El matrimonio municipal

| ALFONSO GONZÁLEZ |

PONTEVEDRA

El gobierno municipal de Pontevedra atraviesa una pequeña crisis, que sin embargo no tendrá consecuencias traumáticas, porque tanto BNG como PSOE asumen que su matrimonio es para toda la legislatura. Sin embargo los últimos acontecimientos han provocado disensiones. Miguel Fernández Lores, se fue a Vigo, sin conformidad de Tere Casal, a una reunión con alcaldes del Partido Popular para criticar a los socialistas por los retrasos en el AVE. «Él sabrá si le conviene abrazarse al PP», dicen los del puño y la rosa. Días antes, Casal tuvo que hacer valer sus galones como primera teniente de alcalde para que le entregaran el informe que rechaza la pregunta de UGT sobre la papelera de Ence. Las paredes del Ayuntamiento dicen que el secretario municipal le dió el escrito al alcalde y al edil César Mosquera, pero dejó de lado al PSOE, lo cual enfadó mucho a su portavoz. Después vino lo del Pontevedra C.??F., que vuelve a pedir dinero, ahora para convertirse en sociedad anónima.

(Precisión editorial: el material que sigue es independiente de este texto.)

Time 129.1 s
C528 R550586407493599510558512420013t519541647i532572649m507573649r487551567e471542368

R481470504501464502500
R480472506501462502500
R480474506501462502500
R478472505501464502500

Lores dice que el Concello «non participará con cartos porque así está acordado co PSOE»; pero Casal deja la puerta abierta para alguna ayuda municipal. Son cosillas que enfriaron el ambiente en el Concello. Estos días, cuando los socialistas llamaban desde su despacho a la alcaldía no se oyó la habitual contestación: «Aquí puesto de mando». No es momento para bromas.